The above disclosure is only for the purpose of illustrating the preferred embodiments of the present application and is not to be construed as limiting the scope of the present application, so that the present application is not limited thereto, and all equivalent variations and modifications can be made to the present application.

Claims

1. A dynamic narrowband interference avoidance method suitable for a broadband OFDM system is characterized by comprising the following steps:

and step 3: judging whether each subcarrier in the set phi has narrow-band interference or not according to the noise power estimation value set omega and the parameter n; wherein, the step 3 specifically comprises:

when the maximum noise power estimated value is larger than the product of the noise power average value and a threshold value Th, determining that the frequency point corresponding to the subcarrier number is interfered by a narrow-band interference system;

2. The method of claim 1, wherein after turning off data transmission on the interfered subcarrier, further comprising:

3. The method of claim 1, wherein the obtaining the range set Φ of OFDM subcarriers that may be subject to narrowband interference according to the parameters of the wideband OFDM system and the narrowband interfering system comprises:

4. The method according to claim 1, wherein the calculation formula for obtaining the number n of OFDM subcarriers possibly interfered by a single narrowband interference system according to the parameters of the wideband OFDM system and the narrowband interference system is n-single narrowband interference system bandwidth/OFDM subcarrier spacing.

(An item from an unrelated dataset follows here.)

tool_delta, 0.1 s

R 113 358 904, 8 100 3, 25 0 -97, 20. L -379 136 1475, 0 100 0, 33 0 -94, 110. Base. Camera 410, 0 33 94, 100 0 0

5. The method according to claim 1, wherein the estimation algorithm for estimating the noise power of the OFDM subcarriers in the set Φ based on the preset period comprises a pilot-based estimation algorithm, a decision feedback-based estimation algorithm, a blind estimation algorithm, and the like.

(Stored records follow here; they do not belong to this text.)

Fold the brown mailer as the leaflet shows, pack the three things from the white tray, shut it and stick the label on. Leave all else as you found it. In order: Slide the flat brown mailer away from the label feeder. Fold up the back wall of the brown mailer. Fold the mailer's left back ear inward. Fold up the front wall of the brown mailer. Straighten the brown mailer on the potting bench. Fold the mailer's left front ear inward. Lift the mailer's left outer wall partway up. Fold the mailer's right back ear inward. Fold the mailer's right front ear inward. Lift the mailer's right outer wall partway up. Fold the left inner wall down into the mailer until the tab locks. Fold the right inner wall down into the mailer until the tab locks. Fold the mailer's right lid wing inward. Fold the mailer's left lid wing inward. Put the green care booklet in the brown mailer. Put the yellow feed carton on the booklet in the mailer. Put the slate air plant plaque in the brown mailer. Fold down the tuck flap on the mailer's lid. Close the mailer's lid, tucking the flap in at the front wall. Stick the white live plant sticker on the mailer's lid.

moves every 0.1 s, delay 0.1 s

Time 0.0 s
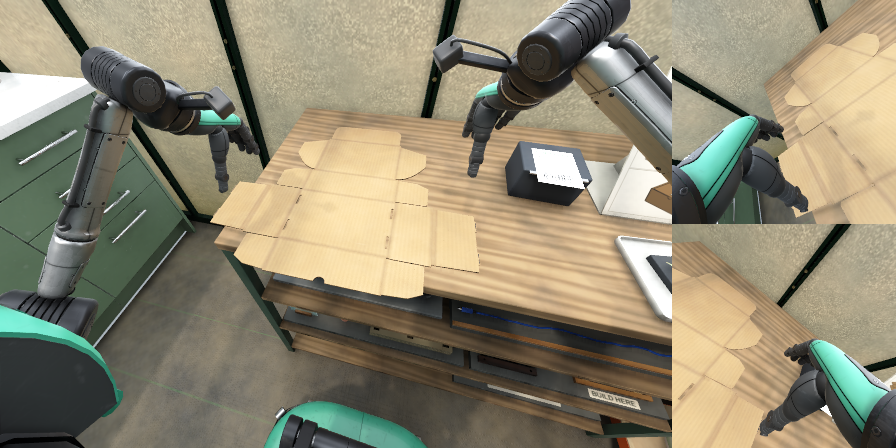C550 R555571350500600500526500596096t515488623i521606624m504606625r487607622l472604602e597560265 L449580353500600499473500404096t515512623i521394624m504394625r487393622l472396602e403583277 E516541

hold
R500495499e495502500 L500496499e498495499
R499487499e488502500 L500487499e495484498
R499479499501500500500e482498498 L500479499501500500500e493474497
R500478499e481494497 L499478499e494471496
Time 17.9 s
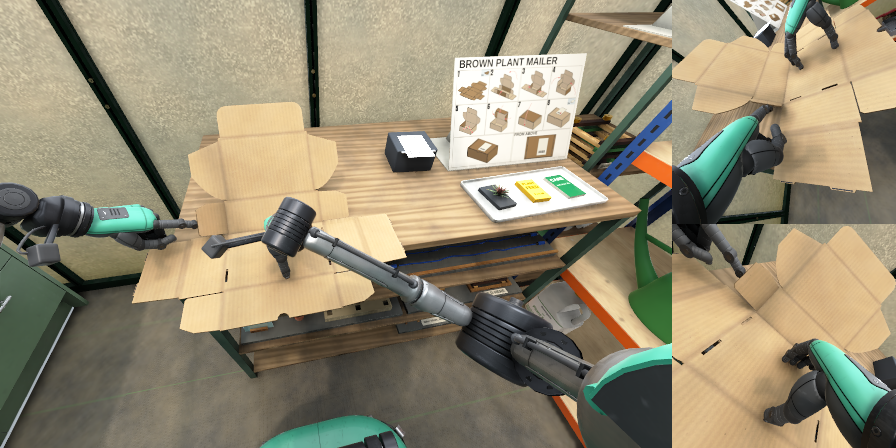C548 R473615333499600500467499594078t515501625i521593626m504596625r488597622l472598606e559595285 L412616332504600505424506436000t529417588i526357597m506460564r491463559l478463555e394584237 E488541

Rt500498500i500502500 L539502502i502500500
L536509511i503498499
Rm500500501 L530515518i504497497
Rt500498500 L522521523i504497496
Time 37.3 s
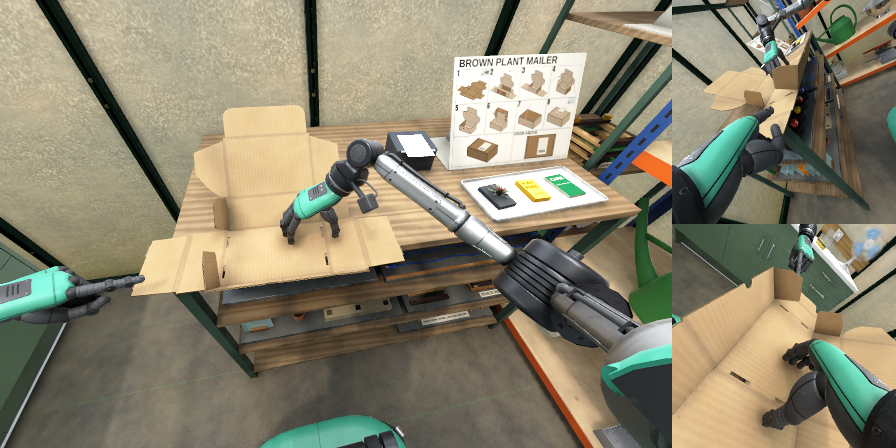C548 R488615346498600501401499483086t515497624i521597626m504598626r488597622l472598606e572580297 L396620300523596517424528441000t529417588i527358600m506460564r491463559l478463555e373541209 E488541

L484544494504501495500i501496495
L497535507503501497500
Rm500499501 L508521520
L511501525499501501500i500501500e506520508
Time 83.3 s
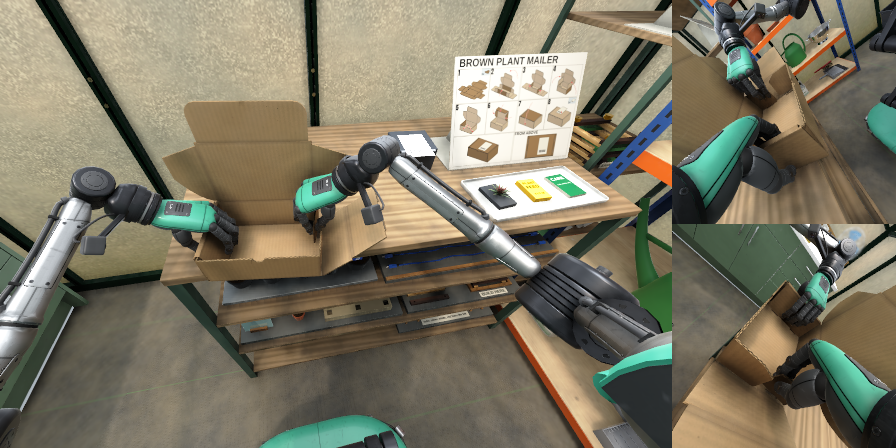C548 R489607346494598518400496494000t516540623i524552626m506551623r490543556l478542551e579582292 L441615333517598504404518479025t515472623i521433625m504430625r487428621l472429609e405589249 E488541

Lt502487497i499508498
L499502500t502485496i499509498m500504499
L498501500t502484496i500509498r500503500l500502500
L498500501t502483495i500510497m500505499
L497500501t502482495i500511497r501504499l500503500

6. The method of claim 2, wherein the performing dynamic narrowband interference avoidance comprises detecting narrowband interference continuously according to a preset detection period, where the detection period may be one or several signaling periods.

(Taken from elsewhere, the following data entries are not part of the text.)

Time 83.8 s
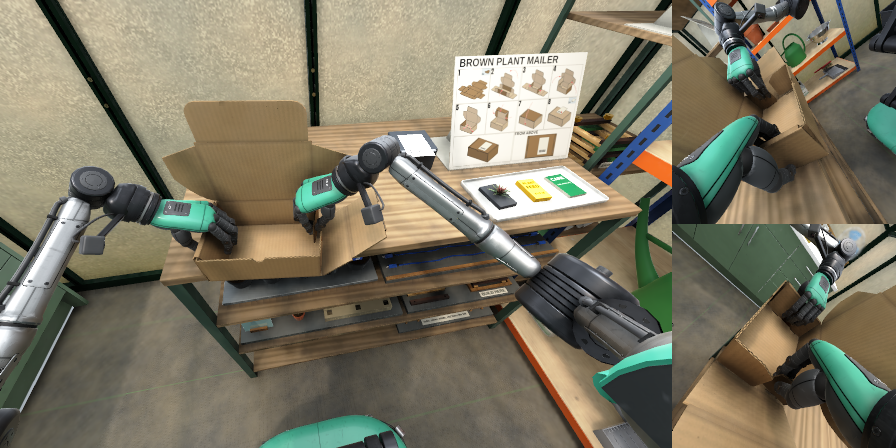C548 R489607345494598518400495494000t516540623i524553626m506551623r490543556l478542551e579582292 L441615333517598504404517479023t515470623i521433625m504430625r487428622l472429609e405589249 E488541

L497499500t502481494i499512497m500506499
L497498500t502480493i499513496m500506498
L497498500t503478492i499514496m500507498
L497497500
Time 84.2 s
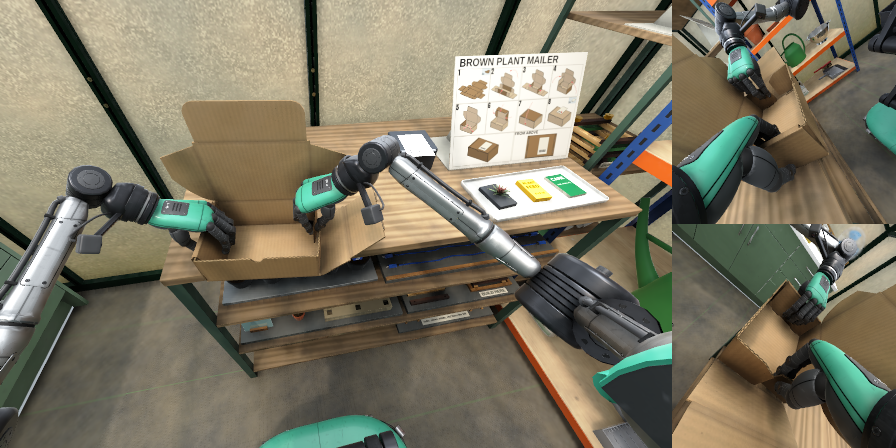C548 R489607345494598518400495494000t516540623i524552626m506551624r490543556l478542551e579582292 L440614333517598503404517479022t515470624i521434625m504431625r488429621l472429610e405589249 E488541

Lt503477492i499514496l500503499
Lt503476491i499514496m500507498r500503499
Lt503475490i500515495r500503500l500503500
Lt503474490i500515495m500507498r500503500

7. A dynamic narrowband interference avoidance apparatus adapted for use in a wideband OFDM system, the apparatus comprising:

the interference judging module is used for judging whether the narrow-band interference exists in each subcarrier in the set phi according to the noise power estimation value set omega and the parameter n; wherein the interference judging module is specifically configured to,

8. A computer storage medium, characterized in that it stores a plurality of instructions adapted to be loaded by a processor and to perform the method steps according to any of claims 1 to 6.

9. A terminal, comprising: a processor and a memory; wherein the memory stores a computer program adapted to be loaded by the processor and to perform the method steps of any of claims 1 to 6.